Will be filled on close
Is it a breaking change?
Behavior change
Issue type
Bug (incorrect behavior)

Event Timeline

@tom.siewert
What will be if you delete the source-address on "October" node?

And add "source-interface ethX"

@tom.siewert
What will be if you delete the source-address on "October" node?

Same issue.

This comment was removed by Viacheslav.

source-interface cannot be used as the routers are not in the same multicast group, neither can communicate via multicast

I can't reproduce it with VyOS 1.3-rolling-202010170146 and other october releases

R1

set interfaces vxlan vxlan122 address '10.0.122.1/30'
set interfaces vxlan vxlan122 description 'VNI 122'
set interfaces vxlan vxlan122 port '4789'
set interfaces vxlan vxlan122 remote '100.64.0.2'
set interfaces vxlan vxlan122 vni '122'

R2

set interfaces vxlan vxlan122 address '10.0.122.2/30'
set interfaces vxlan vxlan122 description 'VNI 122'
set interfaces vxlan vxlan122 port '4789'
set interfaces vxlan vxlan122 remote '100.64.0.1'
set interfaces vxlan vxlan122 vni '122'

R1 dump

vyos@r4-roll# sudo tcpdump -ni vxlan122
tcpdump: verbose output suppressed, use -v or -vv for full protocol decode
listening on vxlan122, link-type EN10MB (Ethernet), capture size 262144 bytes
19:25:06.956126 ARP, Request who-has 10.0.122.1 tell 10.0.122.2, length 28
19:25:06.956206 ARP, Reply 10.0.122.1 is-at ca:75:7c:2b:2c:9a, length 28
19:25:06.956461 IP 10.0.122.2 > 10.0.122.1: ICMP echo request, id 2804, seq 1, length 64
19:25:06.956487 IP 10.0.122.1 > 10.0.122.2: ICMP echo reply, id 2804, seq 1, length 64
19:25:07.978047 IP 10.0.122.2 > 10.0.122.1: ICMP echo request, id 2804, seq 2, length 64
19:25:07.978127 IP 10.0.122.1 > 10.0.122.2: ICMP echo reply, id 2804, seq 2, length 64

Try to check macs and dest vtep ips on both sites

bridge fdb show dev vxlan122
This comment was removed by tom.siewert.

My last comment was wrong, here are the outputs for bridge fdb show dev vxlan122:

Source side (october router):

bridge fdb show dev vxlan122
00:00:00:00:00:00 dst 116.202.x.xxx self permanent

Destination side:

bridge fdb show dev vxlan122
00:00:00:00:00:00 dst 45.xx.xx.x self permanent

Check out the October versions on both sides.

I have investigated it now a bit deeper and found out that this router got migrated to VRF automatically (Our deployment stack automatically migrates upgraded/new deployed routers to VRF usage for OOB/VxLAN communication).

Why this also happen without the VRF is not really clear to me.

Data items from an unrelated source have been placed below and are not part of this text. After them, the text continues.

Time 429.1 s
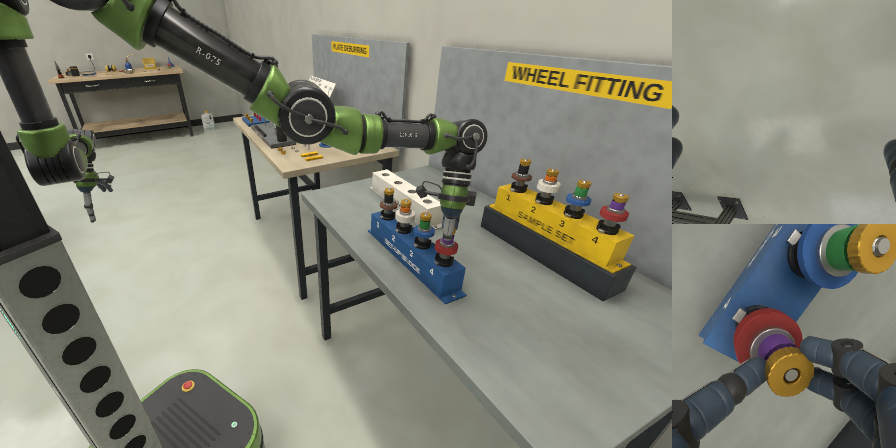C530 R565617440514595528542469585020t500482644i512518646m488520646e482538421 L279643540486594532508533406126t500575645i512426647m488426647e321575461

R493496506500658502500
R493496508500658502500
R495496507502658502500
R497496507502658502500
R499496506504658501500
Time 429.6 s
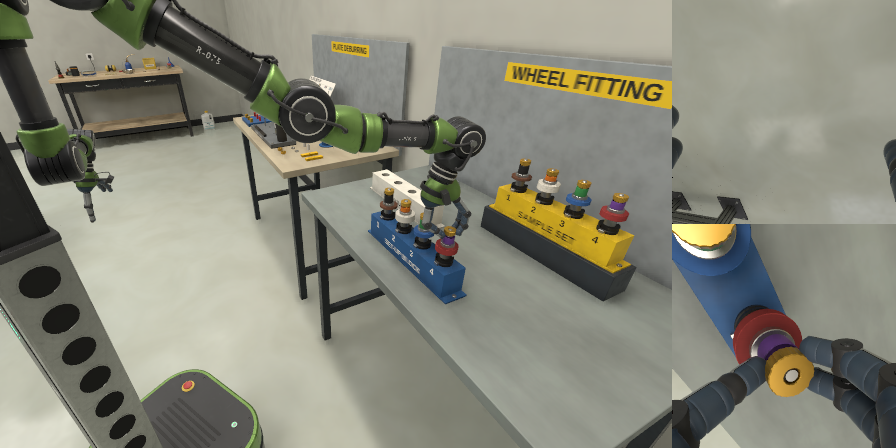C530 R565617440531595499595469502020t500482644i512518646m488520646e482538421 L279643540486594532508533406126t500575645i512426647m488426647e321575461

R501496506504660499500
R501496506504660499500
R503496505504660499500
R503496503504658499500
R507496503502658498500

Anyway, after adding vrf bind-to-all, the traffic gets routed correctly.

The task can be closed.

Viacheslav claimed this task.

Thank you.
Reopen the task or create a new one if you find some problems.

erkin renamed this task from VxLAN not working properly after upgrading to latest October build (also with newinstallation) to VxLAN not working properly after upgrading to latest October build and with a new installation.Aug 29 2021, 12:35 PM
erkin set Issue type to Bug (incorrect behavior).
erkin removed a subscriber: Active contributors.